Thought for the week by Rev'd Vicci

Friends

Once more the Christmas decorations have returned to the attic, the Christmas cards have been noted and recycled, the midnight bells have sounded and a new year has dawned.  The wise men have journeyed to Bethlehem and met with the child and his mother, gifts have been given and we are once more in Ordinary Time – that time that is known in Godly Play as “Great, Green, Growing Time.” 

My mother once told me that she loved raspberries best when she was eating raspberries and strawberries best when she was eating strawberries, and I understand that because I love the Great, Green, Growing time of the Ordinary Seasons best when I am in them, and the wonderful excitements of the Holy Days when I am in those. 

We have a very short period of Ordinary Time this winter because Easter is early, falling as it does on the 31st of March and Ash Wednesday clashing whti Valentine’s Day on the 14th of February.

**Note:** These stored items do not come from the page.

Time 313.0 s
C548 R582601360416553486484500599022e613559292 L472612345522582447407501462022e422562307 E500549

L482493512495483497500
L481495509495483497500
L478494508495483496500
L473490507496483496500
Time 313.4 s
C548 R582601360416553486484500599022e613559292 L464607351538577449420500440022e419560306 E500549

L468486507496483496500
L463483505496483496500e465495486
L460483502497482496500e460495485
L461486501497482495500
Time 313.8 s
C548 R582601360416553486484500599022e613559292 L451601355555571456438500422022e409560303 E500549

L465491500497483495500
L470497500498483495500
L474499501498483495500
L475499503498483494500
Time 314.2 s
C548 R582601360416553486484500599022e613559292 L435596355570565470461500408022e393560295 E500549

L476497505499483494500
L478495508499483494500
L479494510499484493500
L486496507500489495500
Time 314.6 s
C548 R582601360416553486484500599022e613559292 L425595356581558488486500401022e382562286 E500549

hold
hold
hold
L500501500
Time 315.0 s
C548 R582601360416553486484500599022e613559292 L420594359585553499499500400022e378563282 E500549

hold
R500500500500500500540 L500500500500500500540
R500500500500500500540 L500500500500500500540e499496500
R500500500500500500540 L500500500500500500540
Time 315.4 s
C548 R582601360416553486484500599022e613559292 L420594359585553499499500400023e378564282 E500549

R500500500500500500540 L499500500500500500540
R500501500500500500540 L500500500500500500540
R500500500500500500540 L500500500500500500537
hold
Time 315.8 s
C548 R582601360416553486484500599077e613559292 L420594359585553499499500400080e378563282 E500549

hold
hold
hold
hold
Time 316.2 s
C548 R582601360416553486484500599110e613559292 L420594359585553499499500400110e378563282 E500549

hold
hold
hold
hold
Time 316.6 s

But before then, in these next few weeks of Ordinary Time, disciples will be called, unclean spirits will be cast out, sickness will be healed, and a preaching tour begun, as we hear the old, familiar stories of the early ministry of Jesus.  The speed of the story will be at odds with the news in our own times, when newspapers report that there were fewer people in church over Christmas, and we share our frustration at the impossibility of getting a G.P.’s appointment or the wait for a hospital visit.  While ministers and preachers speak of their busy-ness, the idea that someone might have the time to go on a preaching tour seems laughable.  Yet in these five weeks of story, we hear our own history reiterated, not just as Christians, but as Methodists.  We too have been called to be disciples and with that calling came the in-dwelling Holy Spirit that leaves no space for spirits of other sorts.  John Wesley, one of our most significant founders, wrote a book of homeopathic medicine because he wanted to give access to healthcare to those who could not afford to pay for doctors, and our system of local preachers and itinerant ministry is rooted in the idea of a preaching tour round the circuit for local preachers and round the Connexion for ministers.  As we journey through Ordinary Time, we journey through our own history as “the People Called Methodists” and we hear again the great call to go into all the world and share the Gospel story.